Sensitivity-based pruning: Temporal Hessian sensitivity scores identify and prune Gaussians with low impact on image quality. Annealed timestamp smoothing boosts robustness to pose noise (Tu et al., 9 Jun 2025).
GroupFlow clustering: Trajectory similarity-based clustering assigns Gaussians to motion groups, fitted with per-group SE(3) transforms. This reduces inference from $N$ to $J$ rigid transforms per frame, enabling up to $58\times$ rendering speedup and $18\times$ model compression with minimal fidelity loss.
Gradient-aware quantization: Per-parameter gradient sensitivity controls mixed-precision quantization; unimportant parameters are compressed to low bit-width.
Keypoint trajectory sparsification: Ramer-Douglas-Peucker algorithms select sparse keyframes for explicit trajectory storage, interpolating others at runtime (Javed et al., 2024).

Metrics confirm that strong compression strategies do not significantly degrade visual quality (≤0.1 dB PSNR drop), and global model sizes can be reduced from gigabytes to tens of megabytes, pushing dynamic 3DGS to AR/VR, mobile, and SLAM contexts.

7. Implementation Protocols, Quantitative Results, and Empirical Validation

The protocol for dynamic 3DGS generally involves:

Initialization from sparse point cloud (usually COLMAP).
Parallelized windowed training on multi-GPU clusters, then sequential cross-window fine-tuning.
Adam optimization with independent learning rates per parameter group.
Evaluation on multi-view datasets (Neural 3D Video, Panoptic Sports, DyNeRF, HyperNeRF), tracking (SLAM), and filmmaking (Splatography datasets).

Representative empirical outcomes:

SWAGS (Shaw et al., 2023): Best average PSNR (32.05 dB), SSIM (0.949), second-best LPIPS (0.093), 71.5 FPS, state-of-the-art across dynamic NeRF/grid baselines.
MAPo (Jiao et al., 27 Aug 2025): PSNR 31.26, SSIM 0.943, LPIPS 0.044, doubling inference FPS over non-partitioned baselines.
SpeeDe3DGS (Tu et al., 9 Jun 2025): Rendering speed increased $10.37\times$ , model size down $7.71\times$ , with quantitative fidelity within $0.1$ dB PSNR of baseline.
Splatography (Azzarelli et al., 7 Nov 2025): Up to $+3$ PSNR over prior methods with half the model size under sparse view constraints.
TC3DGS (Javed et al., 2024): Up to $67\times$ compression, $17\%$ – $30\%$ FPS improvement, $<0.4$ dB PSNR drop.

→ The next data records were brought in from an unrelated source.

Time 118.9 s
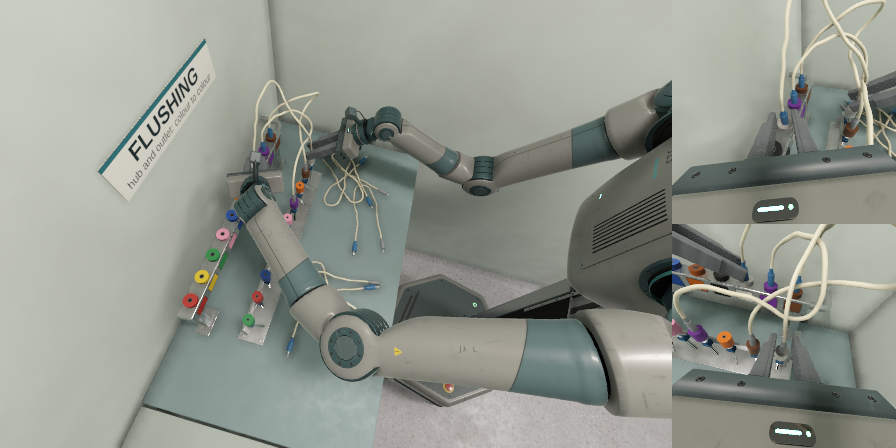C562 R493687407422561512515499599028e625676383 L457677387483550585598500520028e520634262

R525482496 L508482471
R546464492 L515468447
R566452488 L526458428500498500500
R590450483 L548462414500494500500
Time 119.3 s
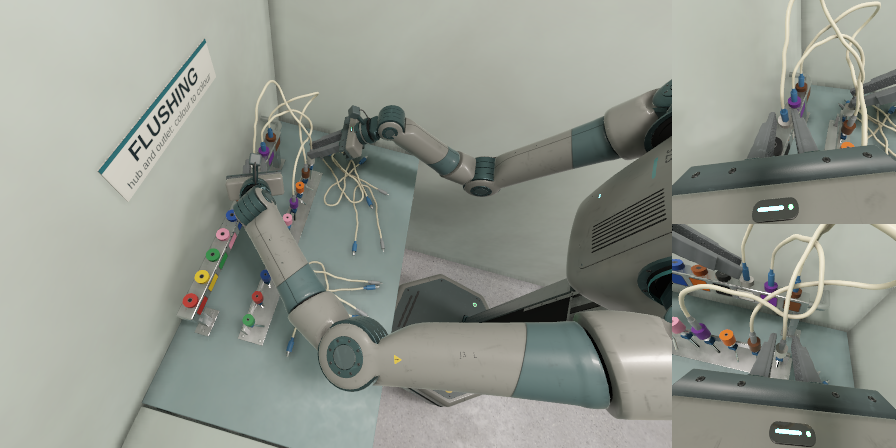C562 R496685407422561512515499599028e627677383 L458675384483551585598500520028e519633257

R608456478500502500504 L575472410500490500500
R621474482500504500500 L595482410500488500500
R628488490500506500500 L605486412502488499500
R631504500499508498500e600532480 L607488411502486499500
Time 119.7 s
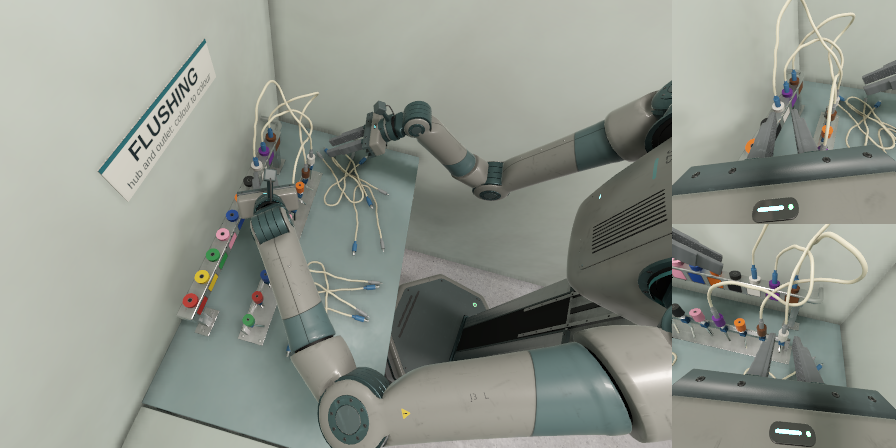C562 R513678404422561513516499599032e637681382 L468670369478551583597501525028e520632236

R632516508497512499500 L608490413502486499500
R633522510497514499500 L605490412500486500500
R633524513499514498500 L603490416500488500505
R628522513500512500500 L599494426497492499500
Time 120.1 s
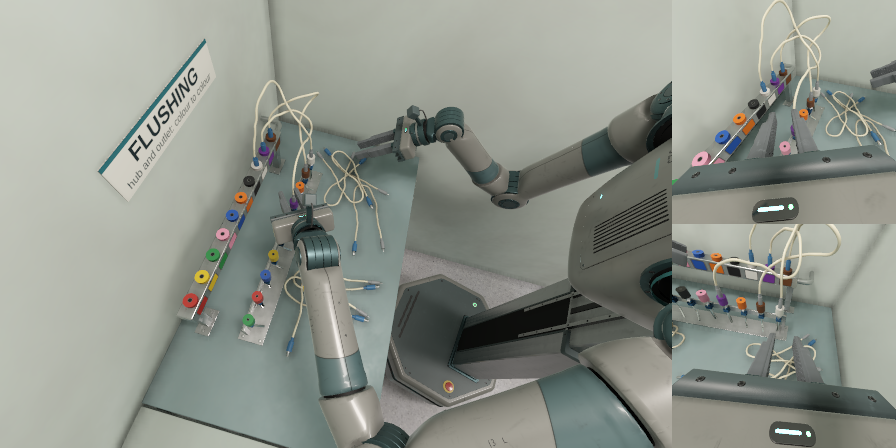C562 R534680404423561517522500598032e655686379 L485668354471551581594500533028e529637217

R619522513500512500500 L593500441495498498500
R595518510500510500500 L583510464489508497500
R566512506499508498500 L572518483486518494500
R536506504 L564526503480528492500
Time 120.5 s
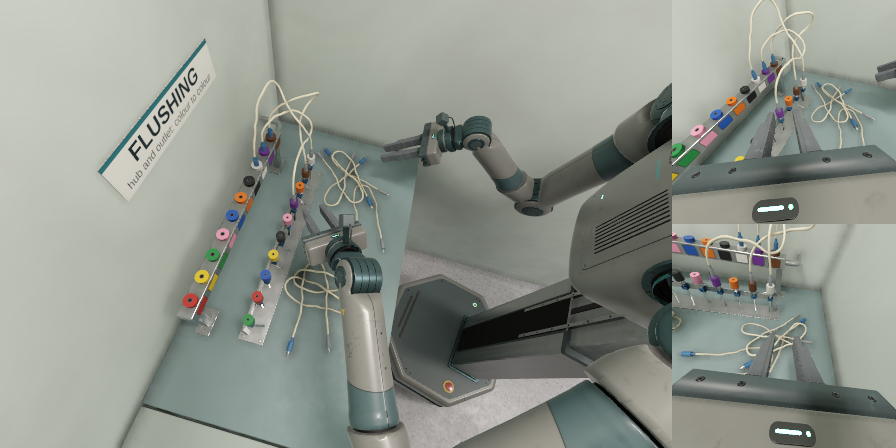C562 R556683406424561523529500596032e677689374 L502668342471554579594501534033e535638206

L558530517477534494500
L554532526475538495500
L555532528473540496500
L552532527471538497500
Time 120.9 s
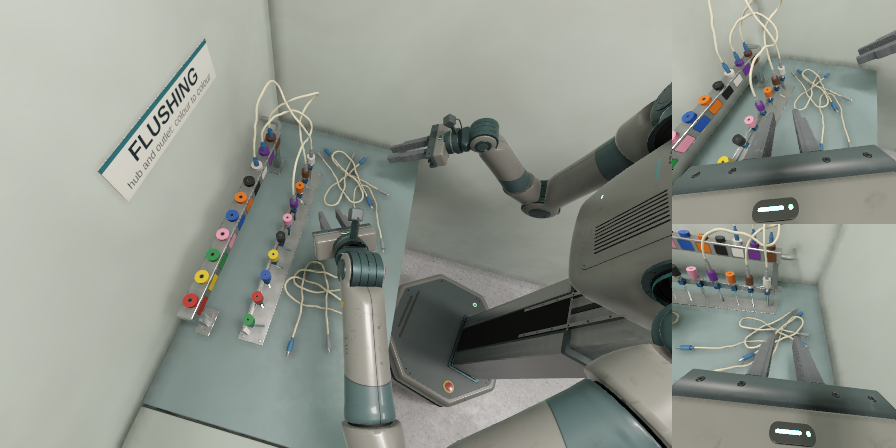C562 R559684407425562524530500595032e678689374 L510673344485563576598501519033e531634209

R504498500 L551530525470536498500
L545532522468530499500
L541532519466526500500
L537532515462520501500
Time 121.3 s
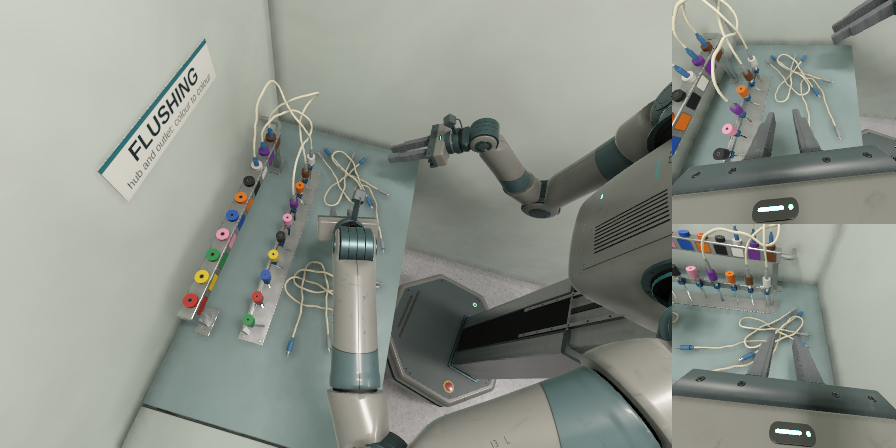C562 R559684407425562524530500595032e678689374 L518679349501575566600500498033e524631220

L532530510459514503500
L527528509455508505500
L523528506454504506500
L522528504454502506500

Ablations confirm substantial benefits from tunable MLPs, windowed partitioning, cross-window consistency, and motion-based optimizations. Visualizations consistently show sharper motion boundaries, cleaner background, and robust handling of transient and occluded regions.

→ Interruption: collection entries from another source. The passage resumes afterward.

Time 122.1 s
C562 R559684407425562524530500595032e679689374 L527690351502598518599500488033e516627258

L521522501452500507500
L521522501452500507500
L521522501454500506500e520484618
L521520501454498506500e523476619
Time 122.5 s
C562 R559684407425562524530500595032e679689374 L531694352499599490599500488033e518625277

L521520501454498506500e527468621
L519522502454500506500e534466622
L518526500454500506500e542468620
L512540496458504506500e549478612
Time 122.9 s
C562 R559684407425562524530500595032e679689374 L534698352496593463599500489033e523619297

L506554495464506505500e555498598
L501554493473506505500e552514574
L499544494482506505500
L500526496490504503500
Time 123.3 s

Dynamic 3D Gaussian Splatting marks a major step in explicit, differentiable scene modeling, scaling static 3DGS methods to arbitrary dynamic environments by windowed partitioning, motion-aware deformation, segmentation, compression, and real-time optimization. The fusion of explicit geometry, adaptive temporal subdivision, and photometric/supervisory losses defines the current standard for real-time, high-fidelity dynamic novel view synthesis and mapping.